Data Descriptors vs Non-Data Descriptors
This split is the most important thing to understand about how descriptors interact with instance __dict__.
A data descriptor defines both __get__ and __set__ (or __delete__). It takes priority over the instance's own __dict__. You cannot shadow it by doing instance.attr = something because __set__ intercepts the assignment.
A non-data descriptor defines only __get__. The instance's __dict__ takes priority over it. If you assign to instance.attr, Python just stores the value in the instance dictionary and the descriptor is no longer called for that instance.
The lookup order for instance.attr is:
- Data descriptors from the class (and its MRO)
- Instance
__dict__ - Non-data descriptors and other class attributes
This ordering is not arbitrary. It is what makes @property work correctly. A property is a data descriptor because it defines __set__ (even if you only define a getter, the setter raises AttributeError), so it cannot be overridden by instance assignment. Functions, on the other hand, are non-data descriptors, which is why you can shadow a method by assigning to an instance attribute of the same name.
How Functions Become Methods
This is the part that clicks everything together. In Python, a plain function is a non-data descriptor. It only defines __get__. When you access a function through an instance, __get__ is called, and it returns a bound method object that already has the instance baked in as the first argument.
def greet(self):
return f"Hello from {self}"
class Person:
greet = greet
p = Person()
# These are equivalent
p.greet()
Person.greet(p)
# What actually happens
bound_method = Person.__dict__['greet'].__get__(p, Person)
bound_method()
function.__get__(instance, owner) returns a MethodType object that wraps the function and the instance together. There is no magic beyond this. The entire method binding mechanism in Python is the descriptor protocol applied to plain functions.
You can verify this:
print(type(greet)) # <class 'function'>
print(greet.__get__) # <method-wrapper '__get__' of function object at ...>
print(type(p.greet)) # <class 'method'>
Writing a Real Descriptor: Typed Attributes
Here is where descriptors become practically useful. Suppose you want class attributes that enforce a type at assignment time without cluttering __init__ with validation logic.
class Typed:
def __set_name__(self, owner, name):
self.name = name
self.private_name = f"_{name}"
def __get__(self, obj, objtype=None):
if obj is None:
return self
return getattr(obj, self.private_name, None)

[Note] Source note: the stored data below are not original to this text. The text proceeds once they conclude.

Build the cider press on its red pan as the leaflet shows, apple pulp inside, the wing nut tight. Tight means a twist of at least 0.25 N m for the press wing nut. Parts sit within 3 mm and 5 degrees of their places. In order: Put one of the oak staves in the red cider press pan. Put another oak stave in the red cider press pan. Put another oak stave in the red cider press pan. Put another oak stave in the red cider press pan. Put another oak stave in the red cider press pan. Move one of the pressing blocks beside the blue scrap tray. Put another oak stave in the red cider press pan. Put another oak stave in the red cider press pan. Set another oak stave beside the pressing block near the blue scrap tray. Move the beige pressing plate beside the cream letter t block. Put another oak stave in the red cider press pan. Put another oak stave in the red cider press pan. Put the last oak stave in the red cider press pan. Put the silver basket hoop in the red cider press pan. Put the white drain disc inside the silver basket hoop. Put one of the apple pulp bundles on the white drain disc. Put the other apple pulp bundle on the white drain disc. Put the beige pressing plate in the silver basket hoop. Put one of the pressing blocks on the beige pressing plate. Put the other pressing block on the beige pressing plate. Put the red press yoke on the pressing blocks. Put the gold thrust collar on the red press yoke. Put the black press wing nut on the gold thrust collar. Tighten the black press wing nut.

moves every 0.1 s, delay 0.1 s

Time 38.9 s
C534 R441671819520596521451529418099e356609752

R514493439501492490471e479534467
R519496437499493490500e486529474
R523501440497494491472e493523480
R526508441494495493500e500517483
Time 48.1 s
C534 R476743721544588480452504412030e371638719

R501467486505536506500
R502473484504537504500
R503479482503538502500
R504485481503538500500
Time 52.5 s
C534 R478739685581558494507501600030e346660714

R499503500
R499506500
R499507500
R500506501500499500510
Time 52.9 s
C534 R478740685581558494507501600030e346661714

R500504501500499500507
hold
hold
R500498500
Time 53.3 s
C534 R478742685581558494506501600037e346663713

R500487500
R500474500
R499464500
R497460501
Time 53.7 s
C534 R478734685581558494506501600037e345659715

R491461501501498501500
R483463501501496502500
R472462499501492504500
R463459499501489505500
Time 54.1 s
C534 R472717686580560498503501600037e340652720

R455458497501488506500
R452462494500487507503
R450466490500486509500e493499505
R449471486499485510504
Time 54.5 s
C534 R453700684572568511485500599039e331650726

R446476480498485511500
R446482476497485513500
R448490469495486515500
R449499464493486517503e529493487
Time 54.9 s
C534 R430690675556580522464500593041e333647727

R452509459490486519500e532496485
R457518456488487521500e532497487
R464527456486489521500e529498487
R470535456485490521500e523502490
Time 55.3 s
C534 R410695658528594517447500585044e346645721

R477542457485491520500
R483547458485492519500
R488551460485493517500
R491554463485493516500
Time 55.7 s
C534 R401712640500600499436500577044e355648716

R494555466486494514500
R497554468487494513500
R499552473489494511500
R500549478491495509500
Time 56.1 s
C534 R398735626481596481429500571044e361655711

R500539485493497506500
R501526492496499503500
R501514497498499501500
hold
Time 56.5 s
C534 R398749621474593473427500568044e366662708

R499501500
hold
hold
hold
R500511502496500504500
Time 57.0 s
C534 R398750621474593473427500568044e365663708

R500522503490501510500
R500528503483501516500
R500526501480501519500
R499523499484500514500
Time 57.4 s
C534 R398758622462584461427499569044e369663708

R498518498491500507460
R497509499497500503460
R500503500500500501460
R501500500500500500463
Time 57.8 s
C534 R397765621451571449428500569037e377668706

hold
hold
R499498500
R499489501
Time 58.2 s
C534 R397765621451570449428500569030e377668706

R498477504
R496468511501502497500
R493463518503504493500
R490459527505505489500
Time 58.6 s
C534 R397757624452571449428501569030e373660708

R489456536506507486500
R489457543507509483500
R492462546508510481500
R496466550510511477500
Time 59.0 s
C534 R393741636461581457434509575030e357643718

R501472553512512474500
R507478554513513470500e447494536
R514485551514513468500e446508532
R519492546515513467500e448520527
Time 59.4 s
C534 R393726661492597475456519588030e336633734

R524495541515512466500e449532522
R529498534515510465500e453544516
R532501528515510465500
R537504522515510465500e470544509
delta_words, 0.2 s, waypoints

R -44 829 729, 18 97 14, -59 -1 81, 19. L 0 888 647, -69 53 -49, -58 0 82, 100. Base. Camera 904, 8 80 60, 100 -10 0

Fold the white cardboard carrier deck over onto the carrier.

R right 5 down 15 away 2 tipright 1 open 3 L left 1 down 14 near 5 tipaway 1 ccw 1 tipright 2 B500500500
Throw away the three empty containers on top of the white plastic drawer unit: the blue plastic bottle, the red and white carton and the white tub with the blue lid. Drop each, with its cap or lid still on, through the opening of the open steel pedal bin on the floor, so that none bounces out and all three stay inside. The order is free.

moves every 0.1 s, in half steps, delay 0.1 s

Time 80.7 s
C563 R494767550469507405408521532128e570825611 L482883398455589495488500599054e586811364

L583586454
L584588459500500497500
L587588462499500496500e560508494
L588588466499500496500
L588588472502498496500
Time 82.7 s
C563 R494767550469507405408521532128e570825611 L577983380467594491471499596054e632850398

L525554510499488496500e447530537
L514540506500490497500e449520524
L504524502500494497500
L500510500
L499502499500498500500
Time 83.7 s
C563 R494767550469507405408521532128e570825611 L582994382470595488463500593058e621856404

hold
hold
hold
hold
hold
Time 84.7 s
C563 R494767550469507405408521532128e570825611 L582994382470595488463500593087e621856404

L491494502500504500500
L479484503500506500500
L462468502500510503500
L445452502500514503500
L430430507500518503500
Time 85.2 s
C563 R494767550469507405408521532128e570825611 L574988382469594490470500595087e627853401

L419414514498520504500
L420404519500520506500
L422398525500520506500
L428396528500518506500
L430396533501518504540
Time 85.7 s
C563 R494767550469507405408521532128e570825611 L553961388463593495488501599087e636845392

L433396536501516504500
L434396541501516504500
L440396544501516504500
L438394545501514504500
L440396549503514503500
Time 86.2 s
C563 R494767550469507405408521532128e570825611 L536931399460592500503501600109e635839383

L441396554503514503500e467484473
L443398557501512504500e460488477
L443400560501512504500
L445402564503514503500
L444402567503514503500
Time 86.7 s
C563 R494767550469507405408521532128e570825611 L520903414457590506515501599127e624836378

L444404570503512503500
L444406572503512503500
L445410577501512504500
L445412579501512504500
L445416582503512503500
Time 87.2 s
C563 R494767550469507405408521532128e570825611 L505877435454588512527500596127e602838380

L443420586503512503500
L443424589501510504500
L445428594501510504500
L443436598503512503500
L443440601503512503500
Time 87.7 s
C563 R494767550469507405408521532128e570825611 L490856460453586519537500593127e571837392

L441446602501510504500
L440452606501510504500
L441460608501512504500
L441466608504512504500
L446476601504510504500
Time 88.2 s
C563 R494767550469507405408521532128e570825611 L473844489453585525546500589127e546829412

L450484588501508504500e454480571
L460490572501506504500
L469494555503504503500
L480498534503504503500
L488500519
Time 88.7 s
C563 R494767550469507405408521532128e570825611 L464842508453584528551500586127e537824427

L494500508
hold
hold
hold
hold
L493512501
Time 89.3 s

def __set__(self, obj, value):
if not isinstance(value, self.expected_type):
raise TypeError(
f"{self.name} must be {self.expected_type.__name__}, "
f"got {type(value).__name__}"
)
setattr(obj, self.private_name, value)
class Integer(Typed):
expected_type = int
class String(Typed):
expected_type = str
class Person:
name = String()
age = Integer()
def __init__(self, name, age):
self.name = name
self.age = age
p = Person("Alice", 30) # works
p.age = "thirty" # raises TypeError: age must be int, got str
Notice __set_name__. This is a hook Python calls automatically when the class is created, passing the descriptor the owner class and the attribute name it was assigned to. Without it, the descriptor would not know its own name and you would have to pass it manually. It was added in Python 3.6 and makes descriptors significantly cleaner to write.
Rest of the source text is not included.